The largest village in Freetown is Assonet (Freetown P. O), which is pleasantly situated in the northern part of the town and contains three general stores, in one of which is the post-office, a blacksmith shop, paint shop, liver stable, and the gun works of N. R. Davis & Son, who conduct a large business in the manufacture of sporting goods; this is the largest industry in the town and was started years ago in a small way. The Assonet river flows through the village and on it are located the large slaughter house ofD. M. Anthony & Co., of Fall River; a saw and waste mill and an old grist mill. There are two churches in the village, a Congregational and Christian, and two miles north on the Taunton road is the old Friends' meeting-house. Newar this are two buildings which, under the auspices of the Fall River Boys' Club, are used as orphan homes. One of these was established by George W. Dean, who gave his farm for the purpose; the building and site of the other were purchased from Mrs. Job Dean. These, however, have not been very extensively used since the completion of the Boys' Club building in Fall River. The grist mill near Assonet was long owned and operated by James Winslow, great-grandfather of J. H. Winslow, who now conducts a general store in the village. The new town hall is also in Assonet village. A free public library is maintained, called the Gilbert H. Hathaway Library. Mr. Hathaway made a bequest of $1,000 for this purpose, and the additional expense was met by the town, three of which are in the eastern and three in the western part. A newspaper is published by Samuel E. Fiske, the Freetown Journal.
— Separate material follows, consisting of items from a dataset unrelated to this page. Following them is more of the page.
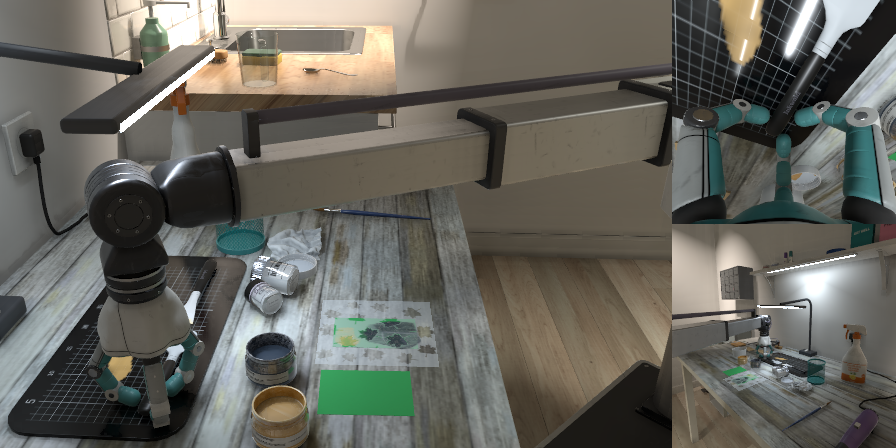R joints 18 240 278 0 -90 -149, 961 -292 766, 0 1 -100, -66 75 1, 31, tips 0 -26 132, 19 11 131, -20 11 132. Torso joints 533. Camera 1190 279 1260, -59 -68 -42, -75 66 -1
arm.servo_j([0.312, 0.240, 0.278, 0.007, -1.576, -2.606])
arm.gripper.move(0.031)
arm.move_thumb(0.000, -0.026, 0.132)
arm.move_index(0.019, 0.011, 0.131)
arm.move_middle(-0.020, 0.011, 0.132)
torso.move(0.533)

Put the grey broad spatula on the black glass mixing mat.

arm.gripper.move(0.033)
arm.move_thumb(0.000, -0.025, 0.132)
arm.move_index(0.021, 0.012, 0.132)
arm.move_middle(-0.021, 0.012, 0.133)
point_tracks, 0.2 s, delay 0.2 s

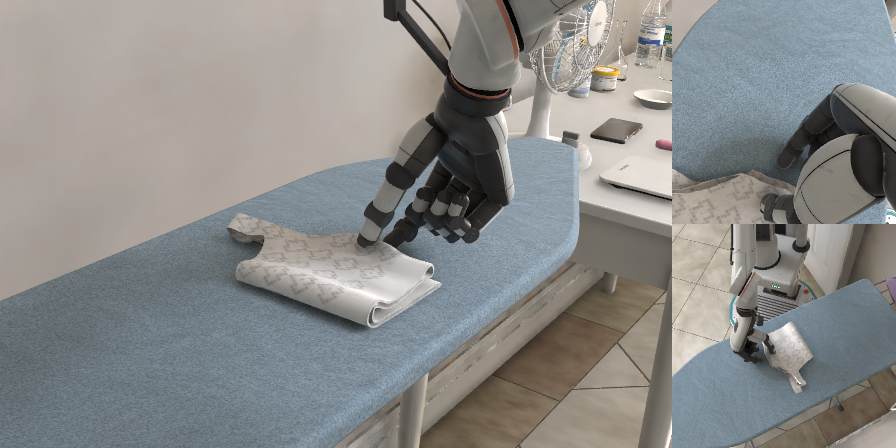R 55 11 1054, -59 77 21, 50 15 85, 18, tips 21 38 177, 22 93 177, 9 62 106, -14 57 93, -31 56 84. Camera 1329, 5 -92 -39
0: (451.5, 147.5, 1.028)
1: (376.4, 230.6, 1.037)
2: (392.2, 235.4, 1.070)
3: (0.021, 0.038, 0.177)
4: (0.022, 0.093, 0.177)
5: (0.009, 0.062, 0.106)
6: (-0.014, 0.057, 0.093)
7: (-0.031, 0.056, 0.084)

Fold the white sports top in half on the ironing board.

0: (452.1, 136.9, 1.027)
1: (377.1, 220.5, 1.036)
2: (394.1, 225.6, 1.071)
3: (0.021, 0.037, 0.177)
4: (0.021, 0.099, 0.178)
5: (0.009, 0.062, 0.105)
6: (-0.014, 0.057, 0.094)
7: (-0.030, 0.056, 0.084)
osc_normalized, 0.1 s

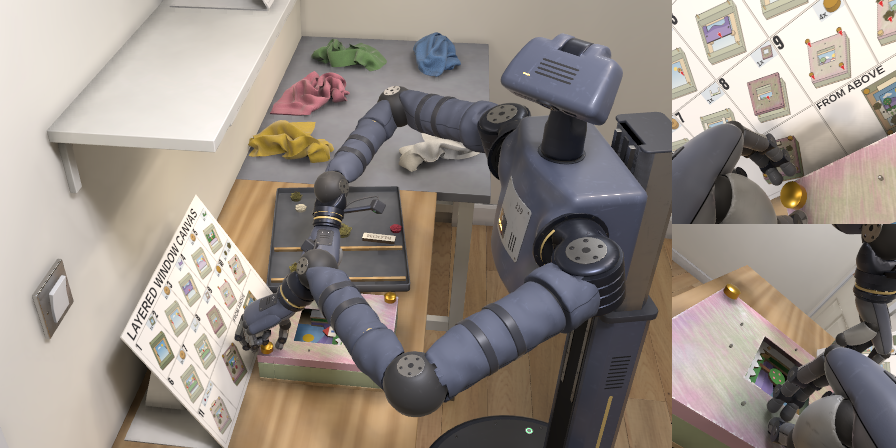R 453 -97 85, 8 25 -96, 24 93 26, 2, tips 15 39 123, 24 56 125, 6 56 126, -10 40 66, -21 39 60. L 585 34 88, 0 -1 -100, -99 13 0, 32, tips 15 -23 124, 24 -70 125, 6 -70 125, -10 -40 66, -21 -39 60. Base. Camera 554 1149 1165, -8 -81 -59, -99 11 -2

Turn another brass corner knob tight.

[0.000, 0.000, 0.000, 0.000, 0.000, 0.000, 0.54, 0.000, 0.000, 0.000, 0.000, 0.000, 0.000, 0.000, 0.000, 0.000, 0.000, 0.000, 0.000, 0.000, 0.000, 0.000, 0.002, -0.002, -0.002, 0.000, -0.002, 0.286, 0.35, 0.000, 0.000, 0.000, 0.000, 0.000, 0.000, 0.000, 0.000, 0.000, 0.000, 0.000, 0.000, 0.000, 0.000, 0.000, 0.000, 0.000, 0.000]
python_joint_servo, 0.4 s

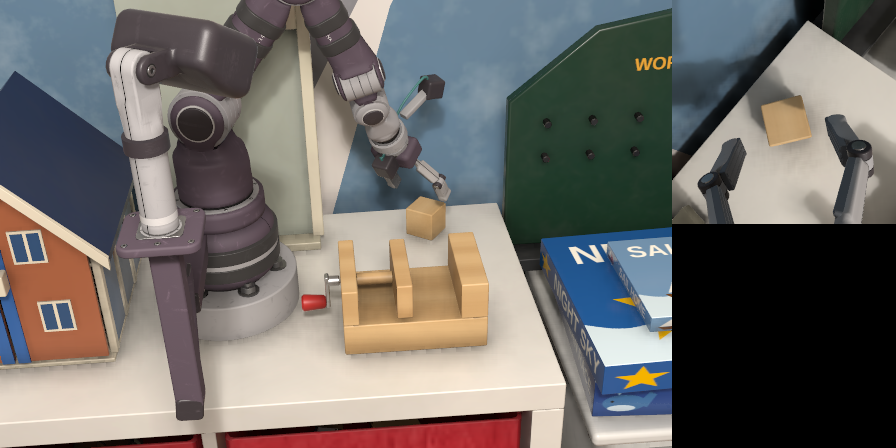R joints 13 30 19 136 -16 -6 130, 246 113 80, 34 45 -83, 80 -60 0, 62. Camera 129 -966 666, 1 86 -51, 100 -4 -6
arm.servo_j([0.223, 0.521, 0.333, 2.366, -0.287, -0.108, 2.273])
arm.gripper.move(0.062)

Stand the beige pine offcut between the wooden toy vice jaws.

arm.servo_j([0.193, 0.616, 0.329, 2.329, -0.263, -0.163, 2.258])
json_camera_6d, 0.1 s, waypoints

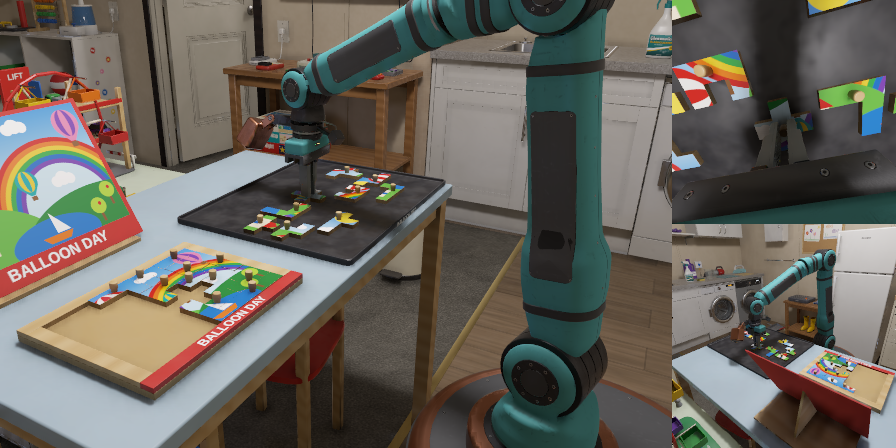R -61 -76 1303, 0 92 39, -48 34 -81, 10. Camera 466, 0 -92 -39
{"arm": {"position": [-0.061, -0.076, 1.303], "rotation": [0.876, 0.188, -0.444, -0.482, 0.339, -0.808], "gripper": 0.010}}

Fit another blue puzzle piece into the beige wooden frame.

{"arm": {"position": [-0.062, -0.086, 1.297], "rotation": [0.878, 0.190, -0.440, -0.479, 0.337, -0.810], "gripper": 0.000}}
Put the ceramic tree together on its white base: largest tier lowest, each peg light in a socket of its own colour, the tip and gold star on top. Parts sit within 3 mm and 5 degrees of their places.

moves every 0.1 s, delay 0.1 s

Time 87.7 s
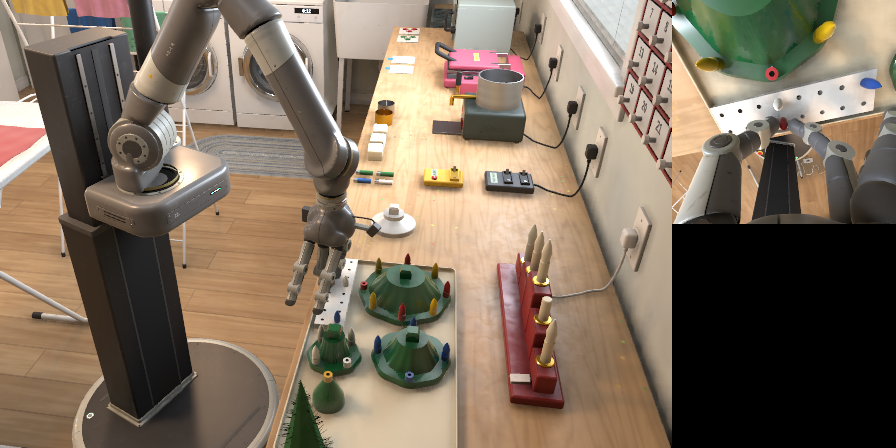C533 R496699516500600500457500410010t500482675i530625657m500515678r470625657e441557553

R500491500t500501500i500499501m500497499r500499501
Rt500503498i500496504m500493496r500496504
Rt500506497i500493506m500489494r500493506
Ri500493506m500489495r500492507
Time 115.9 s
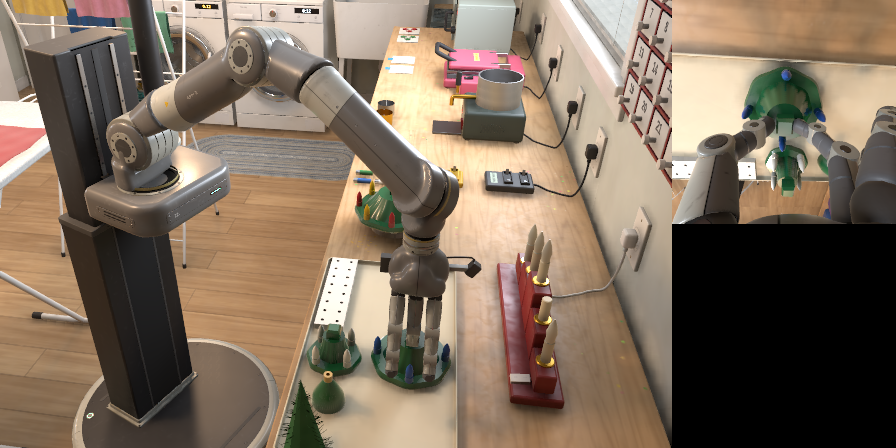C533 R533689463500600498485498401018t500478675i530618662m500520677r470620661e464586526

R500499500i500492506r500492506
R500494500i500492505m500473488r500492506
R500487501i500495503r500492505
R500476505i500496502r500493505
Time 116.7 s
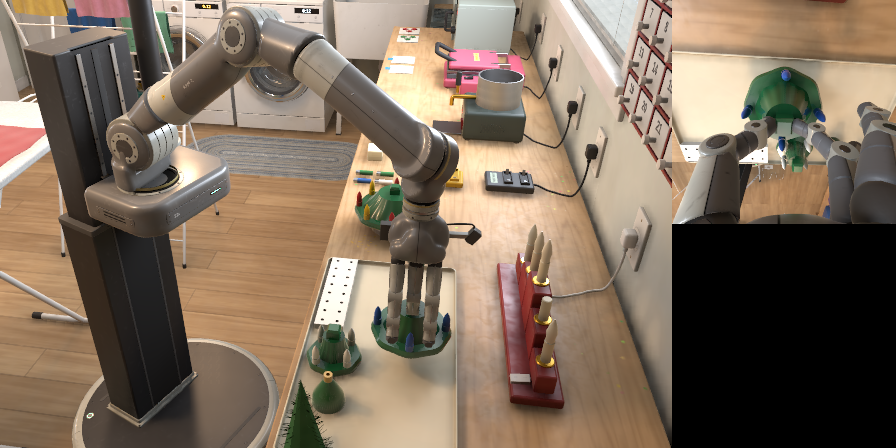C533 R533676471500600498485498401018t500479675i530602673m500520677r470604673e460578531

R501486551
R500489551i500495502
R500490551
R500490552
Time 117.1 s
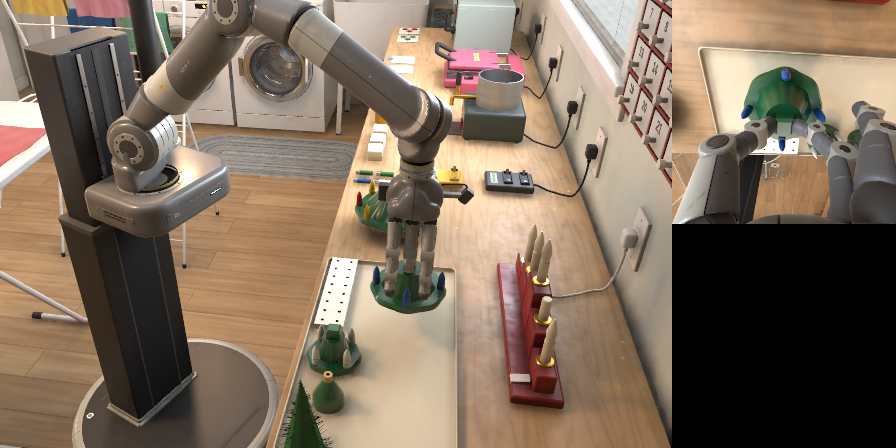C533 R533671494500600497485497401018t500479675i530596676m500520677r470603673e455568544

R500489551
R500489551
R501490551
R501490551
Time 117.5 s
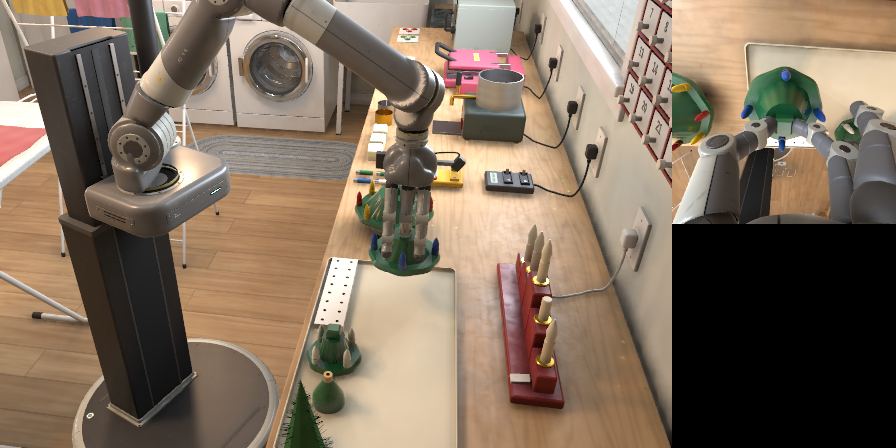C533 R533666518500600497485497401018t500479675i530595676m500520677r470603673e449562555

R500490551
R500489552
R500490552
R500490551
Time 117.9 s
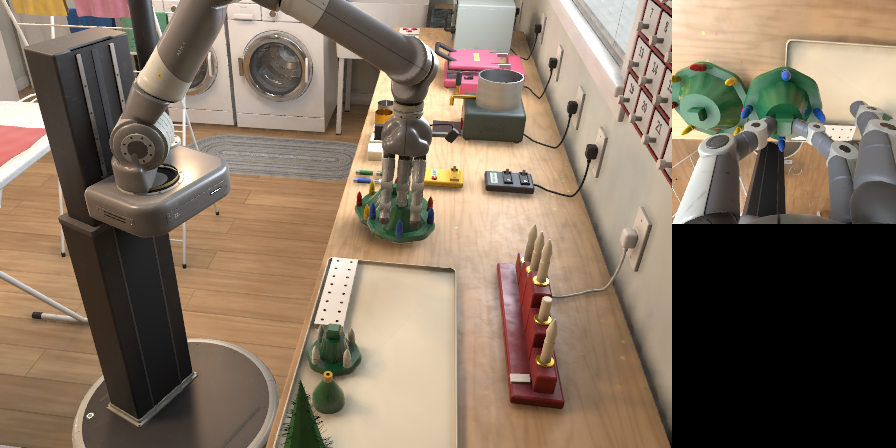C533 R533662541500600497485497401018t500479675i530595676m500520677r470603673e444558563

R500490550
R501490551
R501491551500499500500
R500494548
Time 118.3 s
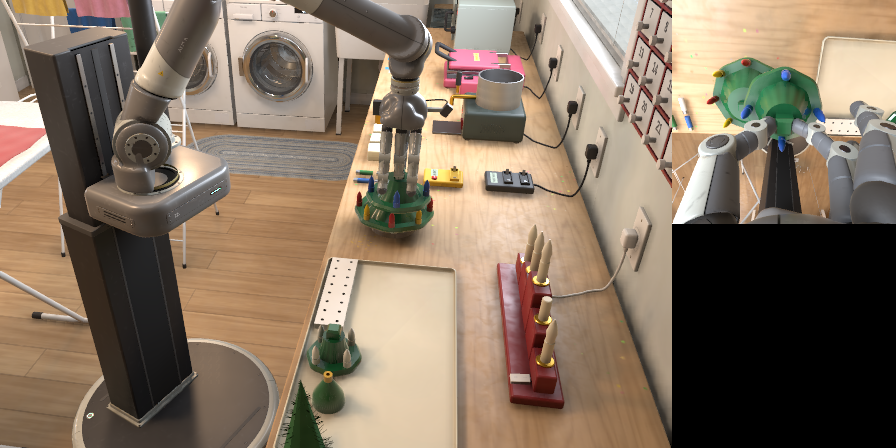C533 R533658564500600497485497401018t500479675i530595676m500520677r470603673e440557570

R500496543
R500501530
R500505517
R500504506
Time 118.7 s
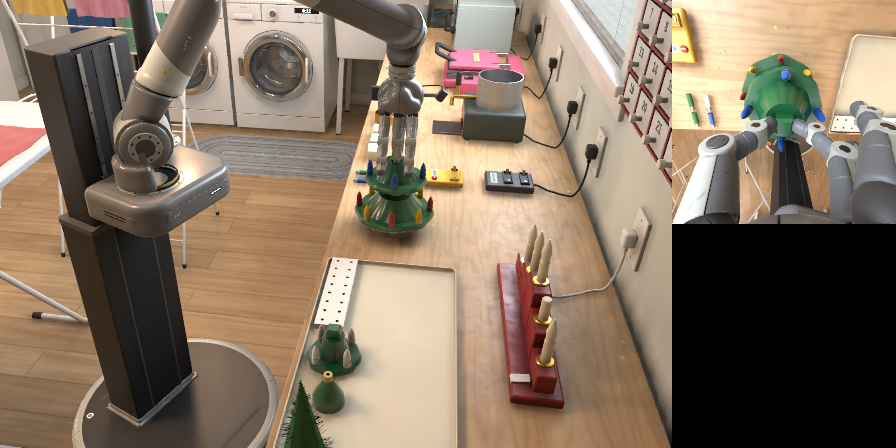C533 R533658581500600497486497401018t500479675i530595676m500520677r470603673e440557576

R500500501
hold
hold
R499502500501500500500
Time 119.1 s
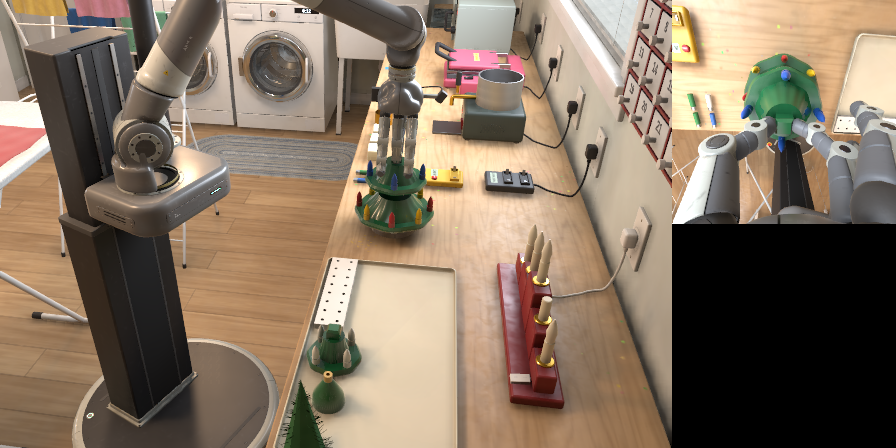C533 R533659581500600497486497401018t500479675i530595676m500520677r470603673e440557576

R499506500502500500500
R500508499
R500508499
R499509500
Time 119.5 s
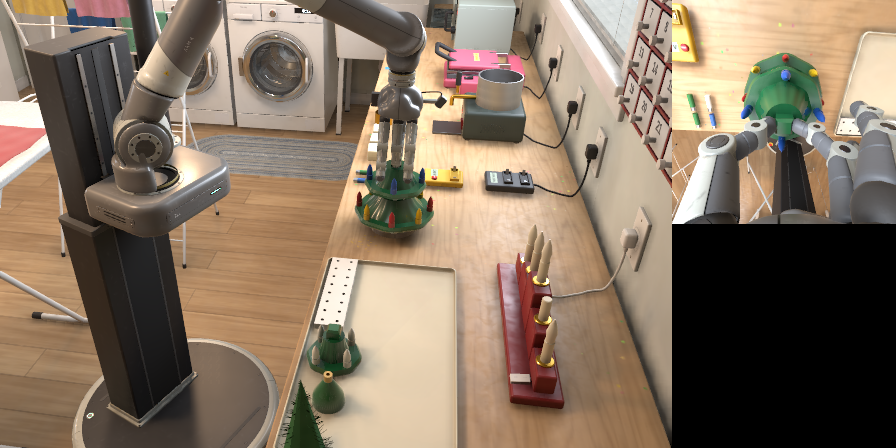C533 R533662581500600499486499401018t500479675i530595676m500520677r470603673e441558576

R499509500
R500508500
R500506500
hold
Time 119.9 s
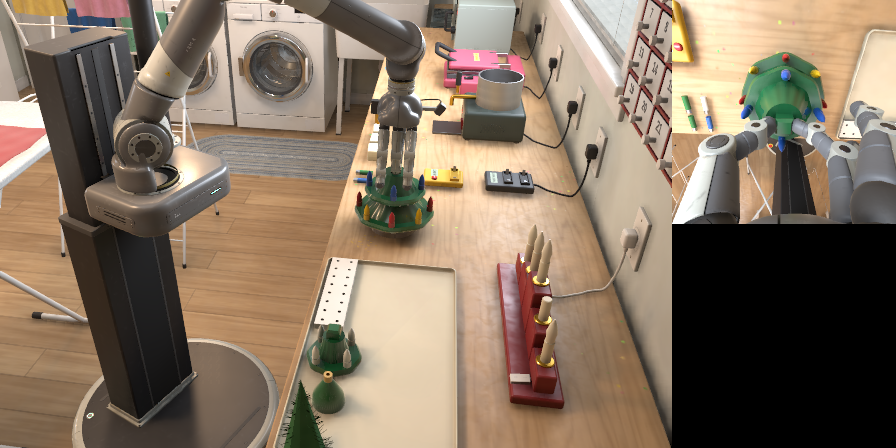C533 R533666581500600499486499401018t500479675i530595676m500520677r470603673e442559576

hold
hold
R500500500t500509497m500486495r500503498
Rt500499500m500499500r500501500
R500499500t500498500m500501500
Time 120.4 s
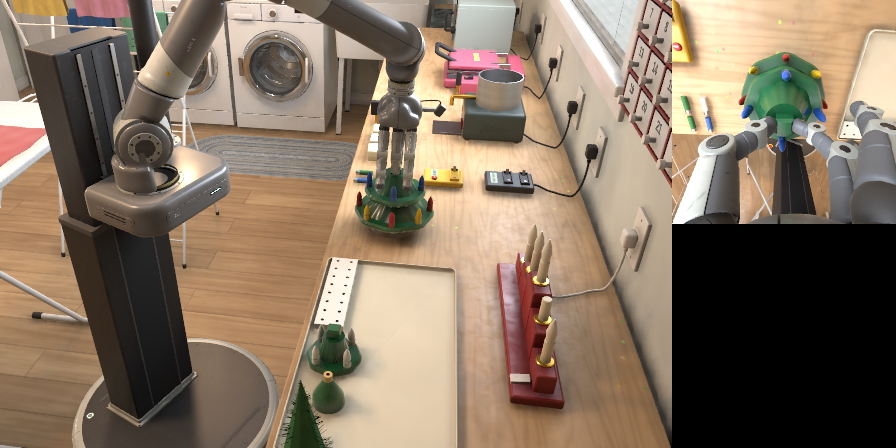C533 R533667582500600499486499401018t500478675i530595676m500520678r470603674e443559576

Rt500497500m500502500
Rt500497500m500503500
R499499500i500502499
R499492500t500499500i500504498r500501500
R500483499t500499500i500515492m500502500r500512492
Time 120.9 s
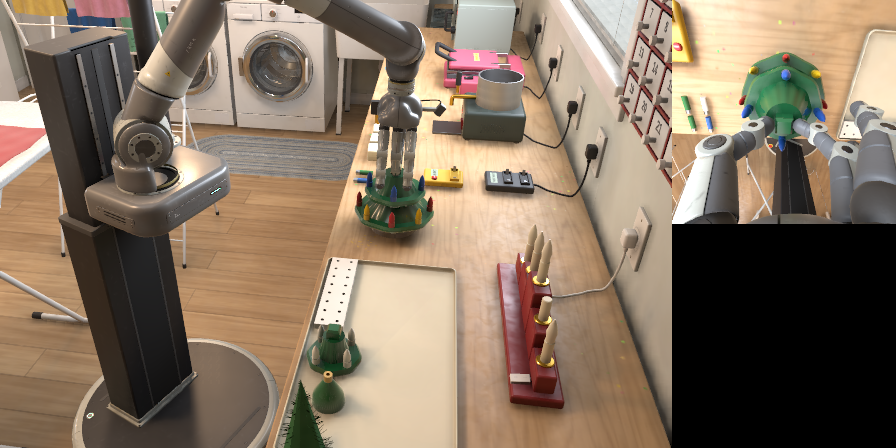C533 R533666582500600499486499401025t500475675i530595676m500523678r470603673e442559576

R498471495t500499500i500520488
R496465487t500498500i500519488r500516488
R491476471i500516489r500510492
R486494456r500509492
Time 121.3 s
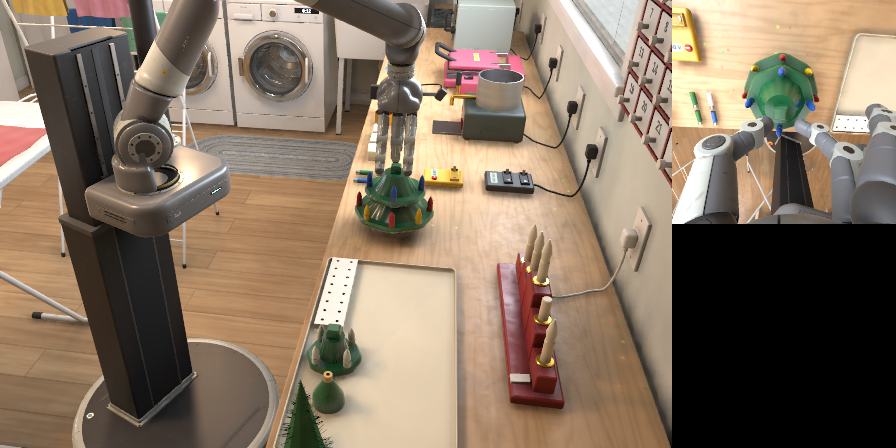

There are four railroad stations in the town - Crystal Spring, on the Newport branch; Assonet on the same; Braley's Station and East Freetown on the Taunton division. At East Freetown, in the extreme eastern part, is a small settlement, with three saw mills, a blacksmith shop, a school and two churches.

Braleytown, or Braley's Station, is a mere hamlet in the extreme southern part with a church and a blacksmith shop. The town farm is situated one mile northwest of Assonet. Much of the land in Freetown is now covered by forest and undergrowth and was once under cultivation. Mixed farming is carried on, but the principal occupation of the farmers is market gardening and milk producing for the larger markets. As an indication of the decline of general farming it may be stated that many farmers import hay for cattle to produce milk. Among the representative farmers of this town may be mentioned G. M. Nichols, J. W. Winslow, George D. Williams, David B. Evans, Kenelm Winslow, Marcus Woydell, Ambrose D. Winslow, Phineas D. Fletcher, Charles E. Hathaway, Andrew Webster, David Terry, Anthoney D. Hathaway, Albert White, and Marcus M. Rounseville.